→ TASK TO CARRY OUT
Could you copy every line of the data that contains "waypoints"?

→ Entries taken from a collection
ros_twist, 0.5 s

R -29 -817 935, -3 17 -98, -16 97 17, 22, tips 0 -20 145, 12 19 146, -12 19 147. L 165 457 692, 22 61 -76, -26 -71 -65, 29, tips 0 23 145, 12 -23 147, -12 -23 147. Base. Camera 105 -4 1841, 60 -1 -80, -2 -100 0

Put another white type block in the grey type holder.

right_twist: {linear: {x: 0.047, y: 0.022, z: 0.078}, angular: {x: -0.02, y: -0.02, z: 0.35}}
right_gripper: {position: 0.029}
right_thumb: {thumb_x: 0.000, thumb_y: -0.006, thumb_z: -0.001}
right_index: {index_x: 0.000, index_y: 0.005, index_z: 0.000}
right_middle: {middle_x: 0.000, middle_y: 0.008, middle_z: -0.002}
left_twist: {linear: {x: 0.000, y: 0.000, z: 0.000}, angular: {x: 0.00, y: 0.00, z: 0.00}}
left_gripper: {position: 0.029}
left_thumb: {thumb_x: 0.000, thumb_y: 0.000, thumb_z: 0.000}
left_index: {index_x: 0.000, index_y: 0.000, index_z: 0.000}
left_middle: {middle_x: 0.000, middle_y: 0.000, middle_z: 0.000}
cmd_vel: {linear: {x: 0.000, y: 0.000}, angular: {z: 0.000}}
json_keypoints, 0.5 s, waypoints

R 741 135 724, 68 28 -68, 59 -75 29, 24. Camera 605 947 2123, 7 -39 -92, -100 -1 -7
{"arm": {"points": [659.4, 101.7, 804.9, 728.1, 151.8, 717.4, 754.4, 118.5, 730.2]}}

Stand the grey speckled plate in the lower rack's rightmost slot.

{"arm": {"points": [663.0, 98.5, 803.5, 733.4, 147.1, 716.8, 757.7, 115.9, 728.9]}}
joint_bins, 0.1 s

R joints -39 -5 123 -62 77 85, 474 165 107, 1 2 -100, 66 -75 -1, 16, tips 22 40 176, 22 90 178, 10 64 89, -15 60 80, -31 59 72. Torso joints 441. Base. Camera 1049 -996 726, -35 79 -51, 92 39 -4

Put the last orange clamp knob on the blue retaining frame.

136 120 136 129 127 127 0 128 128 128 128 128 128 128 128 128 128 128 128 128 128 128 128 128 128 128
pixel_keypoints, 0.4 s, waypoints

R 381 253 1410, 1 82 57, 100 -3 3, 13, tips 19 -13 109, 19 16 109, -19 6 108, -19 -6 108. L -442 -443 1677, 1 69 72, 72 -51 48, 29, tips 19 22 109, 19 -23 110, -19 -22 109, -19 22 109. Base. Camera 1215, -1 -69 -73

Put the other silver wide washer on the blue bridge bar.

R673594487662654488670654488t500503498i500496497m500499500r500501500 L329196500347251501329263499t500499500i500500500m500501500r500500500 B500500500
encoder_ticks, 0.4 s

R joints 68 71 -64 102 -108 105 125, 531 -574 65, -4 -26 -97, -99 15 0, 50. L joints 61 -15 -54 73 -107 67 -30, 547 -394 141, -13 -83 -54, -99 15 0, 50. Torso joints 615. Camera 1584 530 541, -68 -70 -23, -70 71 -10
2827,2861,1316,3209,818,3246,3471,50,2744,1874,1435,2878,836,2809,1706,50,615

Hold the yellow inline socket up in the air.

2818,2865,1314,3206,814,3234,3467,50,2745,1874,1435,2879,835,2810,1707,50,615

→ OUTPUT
json_keypoints, 0.5 s, waypoints
pixel_keypoints, 0.4 s, waypoints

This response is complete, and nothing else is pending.